All of lore.kernel.org
 help / color / mirror / Atom feed
From: Ingo Molnar <mingo@kernel.org>
To: Linus Torvalds <torvalds@linux-foundation.org>
Cc: Andy Lutomirski <luto@amacapital.net>,
	Davidlohr Bueso <dave@stgolabs.net>, Peter Anvin <hpa@zytor.com>,
	Denys Vlasenko <dvlasenk@redhat.com>,
	Linux Kernel Mailing List <linux-kernel@vger.kernel.org>,
	Tim Chen <tim.c.chen@linux.intel.com>,
	Borislav Petkov <bp@alien8.de>,
	Peter Zijlstra <peterz@infradead.org>,
	"Chandramouleeswaran, Aswin" <aswin@hp.com>,
	Peter Zijlstra <a.p.zijlstra@chello.nl>,
	Brian Gerst <brgerst@gmail.com>,
	Paul McKenney <paulmck@linux.vnet.ibm.com>,
	Thomas Gleixner <tglx@linutronix.de>,
	Jason Low <jason.low2@hp.com>,
	"linux-tip-commits@vger.kernel.org" 
	<linux-tip-commits@vger.kernel.org>
Subject: Re: [tip:x86/asm] x86: Pack function addresses tightly as well
Date: Sun, 17 May 2015 07:58:36 +0200	[thread overview]
Message-ID: <20150517055551.GB17002@gmail.com> (raw)
In-Reply-To: <CA+55aFywCXk083w78cQGbRKh-ERLtE8v9PZhqxaHcyHJxSNsFQ@mail.gmail.com>


* Linus Torvalds <torvalds@linux-foundation.org> wrote:

> On Fri, May 15, 2015 at 2:39 AM, tip-bot for Ingo Molnar
> <tipbot@zytor.com> wrote:
> >
> > We can pack function addresses tightly as well:
> 
> So I really want to see performance numbers on a few 
> microarchitectures for this one in particular.
> 
> The kernel generally doesn't have loops (well, not the kinds of 
> high-rep loops that tend to be worth aligning), and I think the 
> general branch/loop alignment is likely fine.
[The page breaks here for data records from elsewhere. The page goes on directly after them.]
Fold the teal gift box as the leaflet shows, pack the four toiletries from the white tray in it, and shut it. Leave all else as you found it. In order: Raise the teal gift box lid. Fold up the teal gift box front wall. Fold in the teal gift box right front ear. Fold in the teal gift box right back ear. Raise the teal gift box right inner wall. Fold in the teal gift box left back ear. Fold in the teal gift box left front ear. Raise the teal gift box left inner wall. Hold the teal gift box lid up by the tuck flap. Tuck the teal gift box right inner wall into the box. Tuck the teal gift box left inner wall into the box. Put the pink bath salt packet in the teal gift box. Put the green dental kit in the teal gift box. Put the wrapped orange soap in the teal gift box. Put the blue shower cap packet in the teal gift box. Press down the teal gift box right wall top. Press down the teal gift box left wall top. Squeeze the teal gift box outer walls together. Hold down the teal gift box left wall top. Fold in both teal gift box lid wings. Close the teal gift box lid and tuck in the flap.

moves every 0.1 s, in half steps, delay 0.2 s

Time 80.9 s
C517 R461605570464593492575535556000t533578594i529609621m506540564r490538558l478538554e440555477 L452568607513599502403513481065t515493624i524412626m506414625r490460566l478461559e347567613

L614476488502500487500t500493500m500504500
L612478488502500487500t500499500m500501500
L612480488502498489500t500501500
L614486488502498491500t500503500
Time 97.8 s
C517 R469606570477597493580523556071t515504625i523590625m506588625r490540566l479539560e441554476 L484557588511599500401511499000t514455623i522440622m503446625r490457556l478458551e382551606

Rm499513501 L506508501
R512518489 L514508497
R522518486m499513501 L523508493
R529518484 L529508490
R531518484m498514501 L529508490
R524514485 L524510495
But the function 
> alignment doesn't tend to have the same kind of I$ advantages, it's 
> more lilely purely a size issue and not as interesting. Function 
> targets are also more likely to be not in the cache, I suspect, 
> since you don't have a loop priming it or a short forward jump that 
> just got the cacheline anyway. And then *not* aligning the function 
> would actually tend to make it *less* dense in the I$.
> 
> Put another way: I suspect this is more likely to hurt, and less 
> likely to help than the others.

Yeah, indeed.

So my thinking was that it would help, because:

  - There's often locality of reference between functions: we often
    have a handful of hot functions that are sitting next to each 
    other and they could thus be packed closer to each other this way, 
    creating a smaller net I$ footprint.

  - We have a handful of 'clusters' or small and often hot functions,
    especially in the locking code:

	ffffffff81893080 T _raw_spin_unlock_irqrestore
	ffffffff81893090 T _raw_read_unlock_irqrestore
	ffffffff818930a0 T _raw_write_unlock_irqrestore
	ffffffff818930b0 T _raw_spin_trylock_bh
	ffffffff81893110 T _raw_spin_unlock_bh
	ffffffff81893130 T _raw_read_unlock_bh
	ffffffff81893150 T _raw_write_unlock_bh
	ffffffff81893170 T _raw_read_trylock
	ffffffff818931a0 T _raw_write_trylock
	ffffffff818931d0 T _raw_read_lock_irqsave
	ffffffff81893200 T _raw_write_lock_irqsave
	ffffffff81893230 T _raw_spin_lock_bh
	ffffffff81893270 T _raw_spin_lock_irqsave
	ffffffff818932c0 T _raw_write_lock
	ffffffff818932e0 T _raw_write_lock_irq
	ffffffff81893310 T _raw_write_lock_bh
	ffffffff81893340 T _raw_spin_trylock
	ffffffff81893380 T _raw_read_lock
	ffffffff818933a0 T _raw_read_lock_irq
	ffffffff818933c0 T _raw_read_lock_bh
	ffffffff818933f0 T _raw_spin_lock
	ffffffff81893430 T _raw_spin_lock_irq
	ffffffff81893450

     That's 976 bytes total if 16 bytes aligned.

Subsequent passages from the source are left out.